Esse foi o depoimento de Ariadne Wojcik em sua página no Facebook. Logo depois da postagem, a jovem cometeu suicídio. Seu corpo foi encontrado nesta quarta-feira, dia 9, em um ponto turístico da Chapada dos Guimarães, a 65 km de Cuiabá.Ariadne se referia ao professor da UnB, Rafael dos Santos, que também atua como procurador do Distrito Federal.

No relato, a advogada descreve claramente os passos do terror psicológico que um sociopata pode causar em outro ser humano. A vítima começa como uma “subordinada” do agressor que a coloca em um topo psicológico para começar a tirá-la de lá – no caso, o pedido por uma vaga de estágio, a alegria da jovem ao conseguir o novo emprego com alguém que admirava – e desse topo os abusos se desencadeiam, destruindo a autoestima da vítima.
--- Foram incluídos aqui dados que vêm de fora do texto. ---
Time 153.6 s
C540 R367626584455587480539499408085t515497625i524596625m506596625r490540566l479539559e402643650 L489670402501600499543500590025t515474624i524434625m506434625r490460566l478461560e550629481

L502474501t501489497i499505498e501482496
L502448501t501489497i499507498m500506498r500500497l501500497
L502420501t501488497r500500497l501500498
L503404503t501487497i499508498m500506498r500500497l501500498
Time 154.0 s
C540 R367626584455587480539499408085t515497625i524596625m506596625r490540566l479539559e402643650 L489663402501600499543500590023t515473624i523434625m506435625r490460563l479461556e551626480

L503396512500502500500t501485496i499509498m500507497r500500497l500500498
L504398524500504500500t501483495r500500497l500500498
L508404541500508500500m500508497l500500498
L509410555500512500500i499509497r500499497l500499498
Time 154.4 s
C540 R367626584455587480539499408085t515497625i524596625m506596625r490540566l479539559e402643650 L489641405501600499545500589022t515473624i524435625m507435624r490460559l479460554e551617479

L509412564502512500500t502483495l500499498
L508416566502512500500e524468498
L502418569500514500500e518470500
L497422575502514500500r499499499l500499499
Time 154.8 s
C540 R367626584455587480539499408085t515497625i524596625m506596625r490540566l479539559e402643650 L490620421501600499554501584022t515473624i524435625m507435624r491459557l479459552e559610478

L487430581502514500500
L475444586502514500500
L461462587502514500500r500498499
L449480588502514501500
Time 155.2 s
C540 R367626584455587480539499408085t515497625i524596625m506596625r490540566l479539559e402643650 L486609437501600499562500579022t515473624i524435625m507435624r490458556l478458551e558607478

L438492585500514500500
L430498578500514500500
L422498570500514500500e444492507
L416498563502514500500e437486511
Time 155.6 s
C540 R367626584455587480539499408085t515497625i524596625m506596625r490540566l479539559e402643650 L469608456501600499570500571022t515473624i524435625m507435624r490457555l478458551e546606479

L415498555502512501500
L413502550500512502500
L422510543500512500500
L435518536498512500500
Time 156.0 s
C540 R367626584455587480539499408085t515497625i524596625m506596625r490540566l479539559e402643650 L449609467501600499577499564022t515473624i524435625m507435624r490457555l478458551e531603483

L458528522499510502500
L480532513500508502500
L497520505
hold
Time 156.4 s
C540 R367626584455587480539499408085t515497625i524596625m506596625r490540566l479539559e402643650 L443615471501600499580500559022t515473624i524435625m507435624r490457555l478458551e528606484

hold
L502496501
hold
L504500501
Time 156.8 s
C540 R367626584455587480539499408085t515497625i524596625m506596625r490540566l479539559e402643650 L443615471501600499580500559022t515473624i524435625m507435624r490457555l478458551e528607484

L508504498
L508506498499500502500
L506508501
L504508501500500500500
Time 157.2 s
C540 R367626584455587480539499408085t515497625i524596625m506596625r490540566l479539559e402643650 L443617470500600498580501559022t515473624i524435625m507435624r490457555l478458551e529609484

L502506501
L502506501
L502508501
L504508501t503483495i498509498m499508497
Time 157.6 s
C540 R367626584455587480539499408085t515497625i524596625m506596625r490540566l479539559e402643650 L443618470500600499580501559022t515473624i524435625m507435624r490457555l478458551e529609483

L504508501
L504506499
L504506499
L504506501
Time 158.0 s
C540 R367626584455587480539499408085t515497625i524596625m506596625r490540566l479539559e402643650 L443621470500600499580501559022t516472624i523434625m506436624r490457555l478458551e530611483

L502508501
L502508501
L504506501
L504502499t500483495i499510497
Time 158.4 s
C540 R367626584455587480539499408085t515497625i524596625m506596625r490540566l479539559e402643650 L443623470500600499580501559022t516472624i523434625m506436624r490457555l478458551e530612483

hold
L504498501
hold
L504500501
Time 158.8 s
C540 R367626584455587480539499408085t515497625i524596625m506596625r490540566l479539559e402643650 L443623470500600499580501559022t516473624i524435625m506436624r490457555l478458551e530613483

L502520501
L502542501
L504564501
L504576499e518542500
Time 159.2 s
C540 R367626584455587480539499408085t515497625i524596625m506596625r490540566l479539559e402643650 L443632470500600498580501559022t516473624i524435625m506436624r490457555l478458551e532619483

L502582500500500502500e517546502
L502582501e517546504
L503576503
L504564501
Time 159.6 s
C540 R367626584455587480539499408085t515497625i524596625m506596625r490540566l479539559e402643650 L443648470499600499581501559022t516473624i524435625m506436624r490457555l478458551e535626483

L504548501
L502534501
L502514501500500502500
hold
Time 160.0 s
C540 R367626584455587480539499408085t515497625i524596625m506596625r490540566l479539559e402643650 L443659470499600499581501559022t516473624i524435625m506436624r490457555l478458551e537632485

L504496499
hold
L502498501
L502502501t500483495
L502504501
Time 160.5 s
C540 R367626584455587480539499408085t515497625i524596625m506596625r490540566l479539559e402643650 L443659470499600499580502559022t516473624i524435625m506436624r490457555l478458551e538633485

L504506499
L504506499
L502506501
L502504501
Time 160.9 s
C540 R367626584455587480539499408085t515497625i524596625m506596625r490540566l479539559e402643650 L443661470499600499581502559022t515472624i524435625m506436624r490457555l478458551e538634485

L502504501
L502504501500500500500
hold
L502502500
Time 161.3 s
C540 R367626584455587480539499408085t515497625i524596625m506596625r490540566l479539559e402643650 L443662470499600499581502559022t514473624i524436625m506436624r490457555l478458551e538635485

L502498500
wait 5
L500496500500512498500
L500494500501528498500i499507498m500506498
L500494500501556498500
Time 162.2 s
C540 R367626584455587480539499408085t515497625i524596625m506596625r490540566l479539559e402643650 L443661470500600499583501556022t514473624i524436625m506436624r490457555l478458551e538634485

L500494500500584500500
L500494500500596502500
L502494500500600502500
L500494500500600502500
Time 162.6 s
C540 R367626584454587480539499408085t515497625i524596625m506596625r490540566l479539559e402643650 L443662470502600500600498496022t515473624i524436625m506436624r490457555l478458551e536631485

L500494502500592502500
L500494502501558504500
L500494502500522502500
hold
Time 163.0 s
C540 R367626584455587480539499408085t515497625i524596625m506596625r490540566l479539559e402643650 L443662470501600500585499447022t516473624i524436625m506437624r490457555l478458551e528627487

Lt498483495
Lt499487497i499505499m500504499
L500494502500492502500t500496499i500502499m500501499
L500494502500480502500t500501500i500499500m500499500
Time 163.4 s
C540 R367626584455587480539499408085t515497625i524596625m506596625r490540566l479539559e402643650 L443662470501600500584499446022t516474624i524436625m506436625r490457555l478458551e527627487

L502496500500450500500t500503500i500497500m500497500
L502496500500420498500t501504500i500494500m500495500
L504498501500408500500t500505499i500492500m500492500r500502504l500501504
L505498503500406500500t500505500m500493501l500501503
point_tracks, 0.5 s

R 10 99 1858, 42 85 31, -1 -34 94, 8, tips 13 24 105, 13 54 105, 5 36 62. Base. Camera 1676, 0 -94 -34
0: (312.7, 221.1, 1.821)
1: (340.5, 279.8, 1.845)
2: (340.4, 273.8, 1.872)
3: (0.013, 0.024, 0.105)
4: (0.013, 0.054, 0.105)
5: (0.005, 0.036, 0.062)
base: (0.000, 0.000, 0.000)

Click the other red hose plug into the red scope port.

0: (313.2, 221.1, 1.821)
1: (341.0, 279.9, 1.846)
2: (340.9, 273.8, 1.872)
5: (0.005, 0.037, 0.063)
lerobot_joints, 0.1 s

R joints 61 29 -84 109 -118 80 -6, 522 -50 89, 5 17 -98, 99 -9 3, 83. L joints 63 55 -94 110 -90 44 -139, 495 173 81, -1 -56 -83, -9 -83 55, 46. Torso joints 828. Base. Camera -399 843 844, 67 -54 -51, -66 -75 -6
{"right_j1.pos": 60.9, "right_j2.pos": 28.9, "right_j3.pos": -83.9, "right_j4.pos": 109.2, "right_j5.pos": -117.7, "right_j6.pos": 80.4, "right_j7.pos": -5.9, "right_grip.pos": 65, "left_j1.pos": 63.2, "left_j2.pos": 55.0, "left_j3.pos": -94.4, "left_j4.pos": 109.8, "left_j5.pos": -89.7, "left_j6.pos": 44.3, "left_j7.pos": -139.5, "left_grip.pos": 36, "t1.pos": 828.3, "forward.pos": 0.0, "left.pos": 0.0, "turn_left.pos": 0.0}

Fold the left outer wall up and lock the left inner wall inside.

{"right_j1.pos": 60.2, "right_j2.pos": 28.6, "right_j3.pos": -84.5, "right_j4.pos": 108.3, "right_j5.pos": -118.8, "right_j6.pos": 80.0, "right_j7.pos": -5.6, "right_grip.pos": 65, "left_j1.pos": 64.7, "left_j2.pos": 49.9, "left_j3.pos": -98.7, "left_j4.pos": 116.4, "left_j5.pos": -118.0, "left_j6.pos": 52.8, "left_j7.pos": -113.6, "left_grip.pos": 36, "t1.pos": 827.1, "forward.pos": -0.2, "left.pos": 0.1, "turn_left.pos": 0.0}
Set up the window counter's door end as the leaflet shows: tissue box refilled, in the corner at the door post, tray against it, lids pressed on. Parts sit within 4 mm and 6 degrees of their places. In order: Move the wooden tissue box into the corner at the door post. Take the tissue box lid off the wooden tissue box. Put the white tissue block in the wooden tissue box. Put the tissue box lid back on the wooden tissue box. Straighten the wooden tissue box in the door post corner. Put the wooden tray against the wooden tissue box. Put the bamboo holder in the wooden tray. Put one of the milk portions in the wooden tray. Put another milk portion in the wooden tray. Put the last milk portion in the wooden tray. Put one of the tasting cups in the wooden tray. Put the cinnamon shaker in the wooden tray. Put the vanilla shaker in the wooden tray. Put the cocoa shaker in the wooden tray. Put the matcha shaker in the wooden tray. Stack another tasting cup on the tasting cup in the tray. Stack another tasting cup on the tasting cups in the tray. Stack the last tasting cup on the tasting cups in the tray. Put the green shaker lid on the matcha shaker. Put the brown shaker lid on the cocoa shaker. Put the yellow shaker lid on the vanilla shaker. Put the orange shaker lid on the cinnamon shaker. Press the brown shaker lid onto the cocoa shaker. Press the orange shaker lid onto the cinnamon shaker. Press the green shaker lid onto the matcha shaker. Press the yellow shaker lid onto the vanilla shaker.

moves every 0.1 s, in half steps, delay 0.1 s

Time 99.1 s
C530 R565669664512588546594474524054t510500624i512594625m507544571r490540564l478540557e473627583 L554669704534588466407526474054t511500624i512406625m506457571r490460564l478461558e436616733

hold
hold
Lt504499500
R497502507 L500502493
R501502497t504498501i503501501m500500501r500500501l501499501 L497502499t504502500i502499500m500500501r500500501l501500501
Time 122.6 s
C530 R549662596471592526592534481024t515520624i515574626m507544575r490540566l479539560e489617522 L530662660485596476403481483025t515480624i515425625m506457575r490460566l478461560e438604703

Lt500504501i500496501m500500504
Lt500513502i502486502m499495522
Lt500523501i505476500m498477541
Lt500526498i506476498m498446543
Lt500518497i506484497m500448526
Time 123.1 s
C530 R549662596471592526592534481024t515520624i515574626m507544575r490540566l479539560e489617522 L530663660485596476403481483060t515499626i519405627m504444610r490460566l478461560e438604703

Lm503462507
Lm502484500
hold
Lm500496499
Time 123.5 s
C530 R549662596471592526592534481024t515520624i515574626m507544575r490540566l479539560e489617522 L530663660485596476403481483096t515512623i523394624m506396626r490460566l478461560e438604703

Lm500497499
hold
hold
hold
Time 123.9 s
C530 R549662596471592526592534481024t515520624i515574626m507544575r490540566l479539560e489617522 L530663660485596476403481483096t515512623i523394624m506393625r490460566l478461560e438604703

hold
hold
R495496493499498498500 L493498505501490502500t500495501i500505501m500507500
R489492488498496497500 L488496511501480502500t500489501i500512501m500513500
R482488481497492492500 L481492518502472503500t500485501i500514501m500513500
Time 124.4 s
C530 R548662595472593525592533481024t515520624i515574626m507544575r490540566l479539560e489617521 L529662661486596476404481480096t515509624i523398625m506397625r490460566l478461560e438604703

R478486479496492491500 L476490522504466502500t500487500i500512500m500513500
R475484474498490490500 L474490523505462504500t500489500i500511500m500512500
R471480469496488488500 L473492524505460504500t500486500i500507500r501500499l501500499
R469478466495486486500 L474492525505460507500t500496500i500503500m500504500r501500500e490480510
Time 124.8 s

No caso de Ariadne, que apresentava um quadro de depressão, todo o processo foi ainda mais fácil de ser conduzido. Após um longo processo de stalking, onde Rafael tinha conhecimento de fatos detalhados sobre a vida da estagiária, Ariadne deu cabo da vida. A suspeita é de que ela chegou no Mirante em um táxi e se jogou logo em seguida.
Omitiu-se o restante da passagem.